Na prática, existem três tipos de diabetes. A do tipo um, que é aquela onde a célula beta deixa de produzir a insulina, porque o próprio sistema imunológico ataca estas células privando-as dessa produção. Desta forma, não há como a glicose (açúcar) entrar nas células. Este tipo é o mais comum em crianças, adolescentes e jovens e constitui dez por cento dos casos. Os indivíduos com este tipo de diabetes têm de fazer a medicação, administração de insulina todos os dias da sua vida, porque, se assim não for, podem morrer. Existe também a diabetes do tipo dois, que acontece quando a insulina produzida pela célula beta não é suficiente. É mais comum em pessoas com idade acima dos 40 anos, acima do peso normal, sedentarismo, pessoas com histórico familiar da doença, hipertensos e tabagistas, constituindo, assim, 85 a 90 por cento dos casos.  

 

E, além destes, existem outros tipos?

Ainda temos a diabetes gestacional, que acomete apenas mulheres grávidas. Em regra, este tipo de diabetes ocorre entre as 24 e 28 semanas da gestação. Porque os hormónios que a placenta produz, ao longo da gestação, criam uma resistência à insulina. Logo, a mulher desenvolve a diabetes. E, diferentemente do tipo um e dois, que não têm cura, a gestacional, bem controlada, depois da mulher ter o seu filho, fica resolvida. Daí que são importantes as consultas pré-natais desde o início, para o médico ginecologista obstétrico pedir uma bateria de exames, para verificar o nível de glicemia e saber se a mulher já trás consigo a diabetes, e dependendo do resultado, dar o devido seguimento ao tratamento.    

 

Quando é que um indivíduo pode ser considerado diabético?

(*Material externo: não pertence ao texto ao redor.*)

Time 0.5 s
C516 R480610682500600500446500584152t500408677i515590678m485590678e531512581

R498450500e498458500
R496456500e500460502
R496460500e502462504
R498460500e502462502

Primeiro, tem de se saber quais os valores considerados normais. Para uma pessoa saudável, os valores da glicémia devem estar no intervalo de 70 a 9 miligramas por decilitros (mg/dl), isso em jejum. Já após refeição, pode medir até 140 mg/dl. É considerado diabético quando tiver duas medições da glicemia feitas em dias diferentes e que tenham o valor de 126 mg/dl. Para se confirmar o diagnóstico faz-se o teste oral de tolerância à glicose, que se for maior a 200 mg/dl é diabético. Ou, também, é feita a medição da glicemia ocasional, que se for maior ou igual a 200 mg/dl, associada às queixas clássicas da doença, também se confirma o diagnóstico. E, por último, há o teste de hemoglobina glicada, que se der 6.5 por cento também aponta para a doença.

 

Com que periodicidade se deve medir a glicemia?

Às pessoas normais, aconselha-se a medir a glicemia pelo menos uma vez por ano, para se ter a noção dos níveis de açúcar no sangue. Os diabéticos do tipo dois, devem medir uma vez por semana, e os do tipo um todos os dias.  

 

Se a insulina é produzida pelo pâncreas, em caso de o paciente fazer o transplante do órgão pode resolver o problema da diabetes? 

Sim, o transplante do pâncreas seria de facto uma solução ideal para o problema crónico dos diabéticos.

 

Mas, o que leva o pâncreas a deixar de produzir a insulina? 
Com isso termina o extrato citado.